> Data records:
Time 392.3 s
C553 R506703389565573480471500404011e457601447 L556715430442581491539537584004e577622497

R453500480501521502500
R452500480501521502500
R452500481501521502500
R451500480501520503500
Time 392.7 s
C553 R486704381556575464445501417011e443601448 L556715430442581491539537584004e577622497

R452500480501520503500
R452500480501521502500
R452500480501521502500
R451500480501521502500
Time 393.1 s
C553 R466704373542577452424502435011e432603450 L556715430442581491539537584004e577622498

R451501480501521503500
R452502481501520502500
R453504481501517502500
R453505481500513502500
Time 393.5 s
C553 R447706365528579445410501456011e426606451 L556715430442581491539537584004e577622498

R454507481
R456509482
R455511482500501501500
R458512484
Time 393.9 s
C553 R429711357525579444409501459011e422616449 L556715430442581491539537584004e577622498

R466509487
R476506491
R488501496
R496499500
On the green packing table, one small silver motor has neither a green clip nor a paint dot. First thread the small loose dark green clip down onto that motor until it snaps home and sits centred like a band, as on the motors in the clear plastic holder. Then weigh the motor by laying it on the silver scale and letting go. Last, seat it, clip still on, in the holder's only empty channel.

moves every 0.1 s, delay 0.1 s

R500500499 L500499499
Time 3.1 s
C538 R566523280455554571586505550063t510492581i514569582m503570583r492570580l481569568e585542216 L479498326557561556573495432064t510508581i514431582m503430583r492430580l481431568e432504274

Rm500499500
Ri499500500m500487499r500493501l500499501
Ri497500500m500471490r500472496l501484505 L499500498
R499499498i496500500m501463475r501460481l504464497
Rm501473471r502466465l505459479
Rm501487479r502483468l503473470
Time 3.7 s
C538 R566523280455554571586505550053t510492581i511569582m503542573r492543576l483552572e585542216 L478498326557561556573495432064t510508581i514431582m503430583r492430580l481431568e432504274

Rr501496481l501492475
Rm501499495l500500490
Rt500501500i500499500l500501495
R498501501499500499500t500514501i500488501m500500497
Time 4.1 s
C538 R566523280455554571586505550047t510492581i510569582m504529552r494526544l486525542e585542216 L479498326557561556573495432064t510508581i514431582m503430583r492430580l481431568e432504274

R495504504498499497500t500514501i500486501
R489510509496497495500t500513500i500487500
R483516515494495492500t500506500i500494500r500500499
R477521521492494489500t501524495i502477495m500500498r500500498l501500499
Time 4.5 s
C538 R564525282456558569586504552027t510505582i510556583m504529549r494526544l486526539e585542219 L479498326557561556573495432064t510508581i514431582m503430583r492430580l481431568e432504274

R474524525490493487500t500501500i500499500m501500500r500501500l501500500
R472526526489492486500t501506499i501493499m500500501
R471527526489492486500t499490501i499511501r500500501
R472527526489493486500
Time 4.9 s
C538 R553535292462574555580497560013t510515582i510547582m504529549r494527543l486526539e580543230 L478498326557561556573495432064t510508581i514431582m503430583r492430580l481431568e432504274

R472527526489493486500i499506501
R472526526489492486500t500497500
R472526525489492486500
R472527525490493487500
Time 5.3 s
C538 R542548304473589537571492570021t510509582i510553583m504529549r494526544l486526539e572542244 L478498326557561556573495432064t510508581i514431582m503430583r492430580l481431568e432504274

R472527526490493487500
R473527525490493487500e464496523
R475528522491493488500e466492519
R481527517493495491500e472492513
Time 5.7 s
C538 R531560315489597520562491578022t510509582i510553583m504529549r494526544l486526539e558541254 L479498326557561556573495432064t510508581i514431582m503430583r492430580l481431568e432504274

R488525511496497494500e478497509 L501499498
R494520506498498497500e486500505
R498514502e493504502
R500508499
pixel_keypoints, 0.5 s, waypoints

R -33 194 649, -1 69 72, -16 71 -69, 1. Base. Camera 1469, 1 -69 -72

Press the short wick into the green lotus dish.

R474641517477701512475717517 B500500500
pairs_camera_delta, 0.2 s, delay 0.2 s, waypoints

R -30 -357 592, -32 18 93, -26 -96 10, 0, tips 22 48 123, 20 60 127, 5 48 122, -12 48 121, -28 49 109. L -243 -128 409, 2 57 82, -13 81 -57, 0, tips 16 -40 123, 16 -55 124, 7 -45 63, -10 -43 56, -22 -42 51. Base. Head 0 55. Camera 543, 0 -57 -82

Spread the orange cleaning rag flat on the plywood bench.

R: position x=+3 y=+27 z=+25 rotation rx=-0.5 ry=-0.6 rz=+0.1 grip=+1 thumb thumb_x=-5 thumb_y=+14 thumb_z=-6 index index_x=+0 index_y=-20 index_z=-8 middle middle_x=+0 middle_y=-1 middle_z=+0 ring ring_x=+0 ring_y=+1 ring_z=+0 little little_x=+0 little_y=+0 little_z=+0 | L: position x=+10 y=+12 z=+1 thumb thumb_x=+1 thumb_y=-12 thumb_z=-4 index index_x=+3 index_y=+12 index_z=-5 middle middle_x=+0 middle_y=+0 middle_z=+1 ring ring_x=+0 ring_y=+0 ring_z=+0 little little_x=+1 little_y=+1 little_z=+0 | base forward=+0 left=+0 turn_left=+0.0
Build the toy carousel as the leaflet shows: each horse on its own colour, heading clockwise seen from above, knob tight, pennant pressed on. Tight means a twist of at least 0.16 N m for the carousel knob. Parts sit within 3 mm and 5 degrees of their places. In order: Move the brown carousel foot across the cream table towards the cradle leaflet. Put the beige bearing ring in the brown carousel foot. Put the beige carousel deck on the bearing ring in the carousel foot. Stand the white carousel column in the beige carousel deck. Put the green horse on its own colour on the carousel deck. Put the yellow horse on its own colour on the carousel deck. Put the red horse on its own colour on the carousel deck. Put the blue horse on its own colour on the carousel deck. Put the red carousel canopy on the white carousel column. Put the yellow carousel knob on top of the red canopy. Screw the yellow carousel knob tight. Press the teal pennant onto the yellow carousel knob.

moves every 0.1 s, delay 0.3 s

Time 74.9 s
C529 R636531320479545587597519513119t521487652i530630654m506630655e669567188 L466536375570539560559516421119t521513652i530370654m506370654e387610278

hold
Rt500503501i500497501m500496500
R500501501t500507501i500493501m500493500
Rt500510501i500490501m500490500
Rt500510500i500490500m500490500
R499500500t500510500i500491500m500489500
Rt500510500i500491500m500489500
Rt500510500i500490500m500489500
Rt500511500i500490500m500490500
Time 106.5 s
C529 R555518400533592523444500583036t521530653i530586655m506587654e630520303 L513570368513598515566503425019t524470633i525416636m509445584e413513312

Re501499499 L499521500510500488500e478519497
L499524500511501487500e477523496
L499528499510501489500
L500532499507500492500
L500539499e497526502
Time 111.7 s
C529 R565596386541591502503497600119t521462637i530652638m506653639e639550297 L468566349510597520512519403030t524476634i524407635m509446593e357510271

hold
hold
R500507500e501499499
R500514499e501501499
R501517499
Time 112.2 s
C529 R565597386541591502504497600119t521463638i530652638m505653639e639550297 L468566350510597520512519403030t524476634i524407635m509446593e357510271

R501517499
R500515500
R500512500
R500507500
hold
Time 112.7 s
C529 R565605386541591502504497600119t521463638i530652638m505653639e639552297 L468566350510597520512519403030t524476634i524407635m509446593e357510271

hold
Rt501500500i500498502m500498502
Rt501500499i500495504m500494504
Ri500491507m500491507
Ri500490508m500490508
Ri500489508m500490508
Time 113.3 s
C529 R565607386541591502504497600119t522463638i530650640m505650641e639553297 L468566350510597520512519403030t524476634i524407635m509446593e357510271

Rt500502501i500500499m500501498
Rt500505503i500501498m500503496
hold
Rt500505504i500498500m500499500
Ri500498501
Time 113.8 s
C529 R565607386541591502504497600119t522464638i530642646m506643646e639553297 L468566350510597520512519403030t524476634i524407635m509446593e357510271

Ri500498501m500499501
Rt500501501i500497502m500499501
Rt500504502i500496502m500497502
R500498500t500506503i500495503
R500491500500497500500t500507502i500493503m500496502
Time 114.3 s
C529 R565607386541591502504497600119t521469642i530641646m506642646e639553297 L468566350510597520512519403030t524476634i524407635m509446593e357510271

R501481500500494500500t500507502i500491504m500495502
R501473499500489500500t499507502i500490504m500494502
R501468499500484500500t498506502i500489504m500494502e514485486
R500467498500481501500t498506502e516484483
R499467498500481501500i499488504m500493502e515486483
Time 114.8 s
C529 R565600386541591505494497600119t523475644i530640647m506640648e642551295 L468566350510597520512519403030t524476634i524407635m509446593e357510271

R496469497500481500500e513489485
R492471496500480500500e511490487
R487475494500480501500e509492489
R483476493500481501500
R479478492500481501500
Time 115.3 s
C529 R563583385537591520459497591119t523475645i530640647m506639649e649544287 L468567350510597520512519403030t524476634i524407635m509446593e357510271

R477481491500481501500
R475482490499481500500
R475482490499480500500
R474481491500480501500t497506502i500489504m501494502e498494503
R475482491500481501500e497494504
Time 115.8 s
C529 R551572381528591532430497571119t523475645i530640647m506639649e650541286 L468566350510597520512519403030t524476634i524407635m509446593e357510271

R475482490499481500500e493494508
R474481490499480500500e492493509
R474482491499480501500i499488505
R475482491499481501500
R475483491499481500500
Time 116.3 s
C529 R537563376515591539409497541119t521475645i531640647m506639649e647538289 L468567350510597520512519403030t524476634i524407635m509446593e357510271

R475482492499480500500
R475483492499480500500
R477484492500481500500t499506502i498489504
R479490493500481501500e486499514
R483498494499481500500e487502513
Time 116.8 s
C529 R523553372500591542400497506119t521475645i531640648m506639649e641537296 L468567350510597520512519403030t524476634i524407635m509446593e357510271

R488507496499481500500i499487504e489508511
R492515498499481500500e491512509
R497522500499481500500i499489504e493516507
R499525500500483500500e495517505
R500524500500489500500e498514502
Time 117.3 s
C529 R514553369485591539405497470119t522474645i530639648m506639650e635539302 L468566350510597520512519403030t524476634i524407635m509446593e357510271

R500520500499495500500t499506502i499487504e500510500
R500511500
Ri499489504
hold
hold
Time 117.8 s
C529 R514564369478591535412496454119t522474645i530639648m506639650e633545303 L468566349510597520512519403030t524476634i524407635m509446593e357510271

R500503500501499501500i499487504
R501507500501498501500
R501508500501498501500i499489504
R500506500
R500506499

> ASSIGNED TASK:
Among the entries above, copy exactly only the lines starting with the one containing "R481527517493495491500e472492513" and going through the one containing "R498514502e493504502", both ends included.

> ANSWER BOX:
R481527517493495491500e472492513
Time 5.7 s
C538 R531560315489597520562491578022t510509582i510553583m504529549r494526544l486526539e558541254 L479498326557561556573495432064t510508581i514431582m503430583r492430580l481431568e432504274

R488525511496497494500e478497509 L501499498
R494520506498498497500e486500505
R498514502e493504502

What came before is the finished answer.